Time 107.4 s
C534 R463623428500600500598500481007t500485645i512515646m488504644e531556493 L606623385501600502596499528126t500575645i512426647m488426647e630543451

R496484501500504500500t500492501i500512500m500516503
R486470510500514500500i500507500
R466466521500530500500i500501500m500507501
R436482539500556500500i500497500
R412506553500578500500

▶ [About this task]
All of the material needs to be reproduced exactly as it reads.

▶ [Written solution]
Time 107.4 s
C534 R463623428500600500598500481007t500485645i512515646m488504644e531556493 L606623385501600502596499528126t500575645i512426647m488426647e630543451

R496484501500504500500t500492501i500512500m500516503
R486470510500514500500i500507500
R466466521500530500500i500501500m500507501
R436482539500556500500i500497500
R412506553500578500500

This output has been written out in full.